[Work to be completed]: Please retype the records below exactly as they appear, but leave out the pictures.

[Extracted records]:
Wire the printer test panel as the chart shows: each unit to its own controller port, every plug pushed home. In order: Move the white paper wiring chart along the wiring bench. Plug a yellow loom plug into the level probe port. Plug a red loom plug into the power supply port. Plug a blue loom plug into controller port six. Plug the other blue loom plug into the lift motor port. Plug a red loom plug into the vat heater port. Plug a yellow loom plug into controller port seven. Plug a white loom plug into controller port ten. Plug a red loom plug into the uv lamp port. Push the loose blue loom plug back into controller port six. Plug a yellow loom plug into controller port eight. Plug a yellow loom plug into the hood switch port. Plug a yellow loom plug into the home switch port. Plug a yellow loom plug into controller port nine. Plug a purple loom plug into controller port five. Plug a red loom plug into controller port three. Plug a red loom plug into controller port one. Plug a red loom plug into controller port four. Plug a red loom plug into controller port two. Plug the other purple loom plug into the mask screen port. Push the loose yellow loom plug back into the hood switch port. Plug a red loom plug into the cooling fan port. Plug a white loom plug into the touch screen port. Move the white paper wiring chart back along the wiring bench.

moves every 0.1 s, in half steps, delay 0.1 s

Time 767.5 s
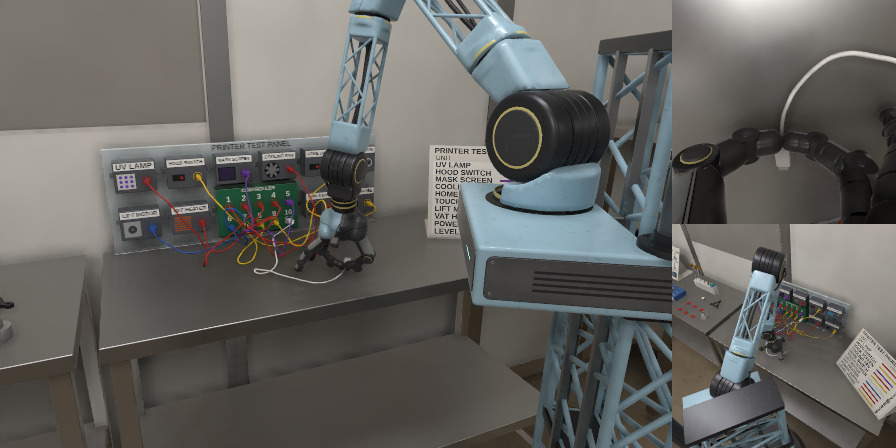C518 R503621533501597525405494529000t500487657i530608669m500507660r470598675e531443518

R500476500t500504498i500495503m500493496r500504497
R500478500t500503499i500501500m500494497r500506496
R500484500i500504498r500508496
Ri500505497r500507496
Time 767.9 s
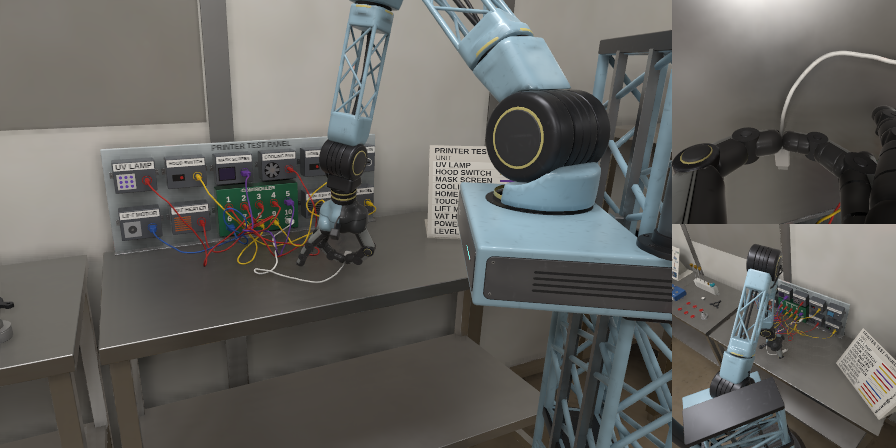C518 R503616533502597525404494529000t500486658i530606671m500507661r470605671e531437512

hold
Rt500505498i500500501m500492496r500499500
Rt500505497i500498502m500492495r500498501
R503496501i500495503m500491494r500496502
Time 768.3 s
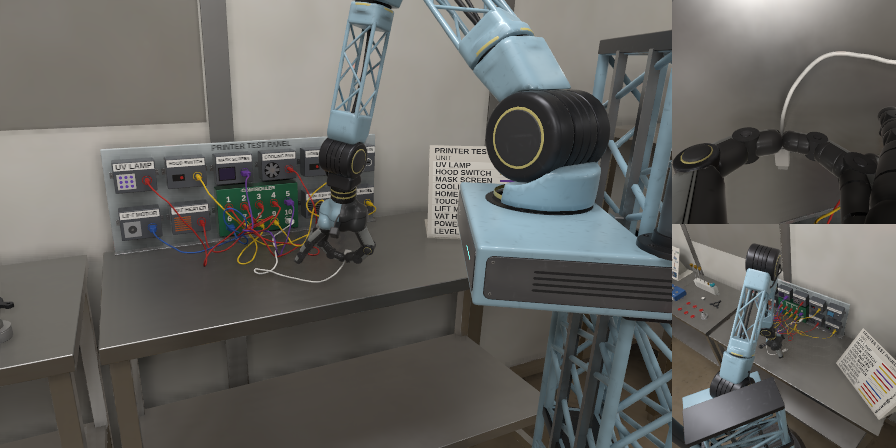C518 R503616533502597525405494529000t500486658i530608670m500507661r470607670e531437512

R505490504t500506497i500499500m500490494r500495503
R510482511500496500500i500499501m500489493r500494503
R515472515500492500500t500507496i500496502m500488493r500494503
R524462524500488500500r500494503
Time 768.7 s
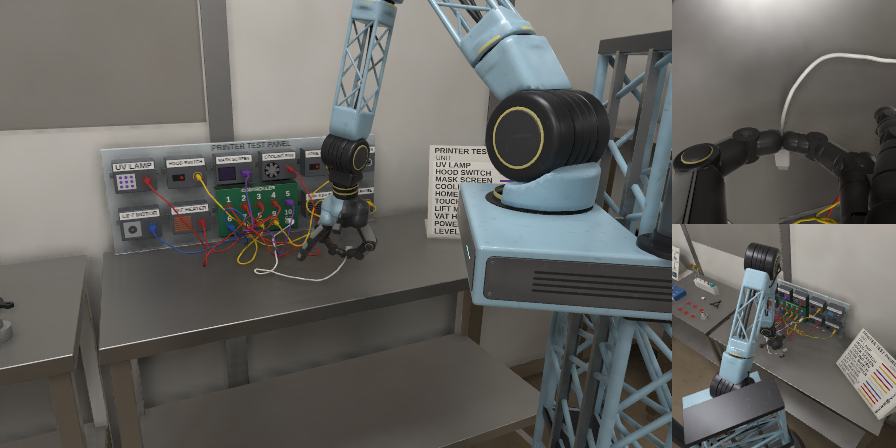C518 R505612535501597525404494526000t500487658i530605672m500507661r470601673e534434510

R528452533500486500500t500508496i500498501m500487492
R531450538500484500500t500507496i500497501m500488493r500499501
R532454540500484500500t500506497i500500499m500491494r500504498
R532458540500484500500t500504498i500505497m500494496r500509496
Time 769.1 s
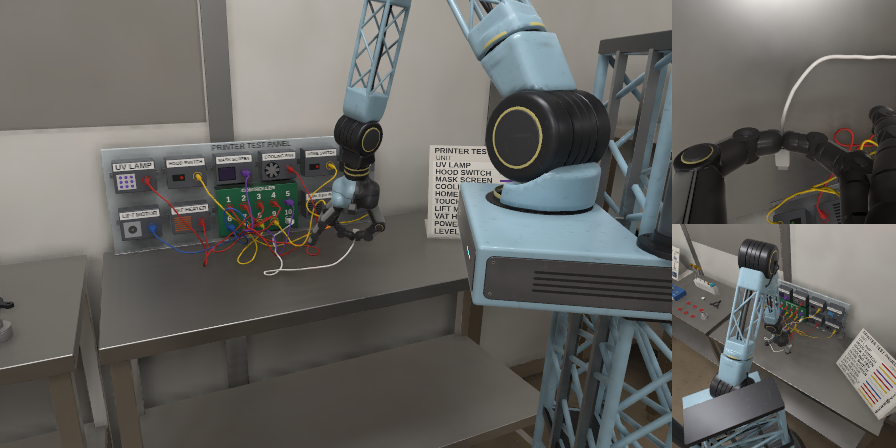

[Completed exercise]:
Wire the printer test panel as the chart shows: each unit to its own controller port, every plug pushed home. In order: Move the white paper wiring chart along the wiring bench. Plug a yellow loom plug into the level probe port. Plug a red loom plug into the power supply port. Plug a blue loom plug into controller port six. Plug the other blue loom plug into the lift motor port. Plug a red loom plug into the vat heater port. Plug a yellow loom plug into controller port seven. Plug a white loom plug into controller port ten. Plug a red loom plug into the uv lamp port. Push the loose blue loom plug back into controller port six. Plug a yellow loom plug into controller port eight. Plug a yellow loom plug into the hood switch port. Plug a yellow loom plug into the home switch port. Plug a yellow loom plug into controller port nine. Plug a purple loom plug into controller port five. Plug a red loom plug into controller port three. Plug a red loom plug into controller port one. Plug a red loom plug into controller port four. Plug a red loom plug into controller port two. Plug the other purple loom plug into the mask screen port. Push the loose yellow loom plug back into the hood switch port. Plug a red loom plug into the cooling fan port. Plug a white loom plug into the touch screen port. Move the white paper wiring chart back along the wiring bench.

moves every 0.1 s, in half steps, delay 0.1 s

Time 767.5 s
C518 R503621533501597525405494529000t500487657i530608669m500507660r470598675e531443518

R500476500t500504498i500495503m500493496r500504497
R500478500t500503499i500501500m500494497r500506496
R500484500i500504498r500508496
Ri500505497r500507496
Time 767.9 s
C518 R503616533502597525404494529000t500486658i530606671m500507661r470605671e531437512

hold
Rt500505498i500500501m500492496r500499500
Rt500505497i500498502m500492495r500498501
R503496501i500495503m500491494r500496502
Time 768.3 s
C518 R503616533502597525405494529000t500486658i530608670m500507661r470607670e531437512

R505490504t500506497i500499500m500490494r500495503
R510482511500496500500i500499501m500489493r500494503
R515472515500492500500t500507496i500496502m500488493r500494503
R524462524500488500500r500494503
Time 768.7 s
C518 R505612535501597525404494526000t500487658i530605672m500507661r470601673e534434510

R528452533500486500500t500508496i500498501m500487492
R531450538500484500500t500507496i500497501m500488493r500499501
R532454540500484500500t500506497i500500499m500491494r500504498
R532458540500484500500t500504498i500505497m500494496r500509496
Time 769.1 s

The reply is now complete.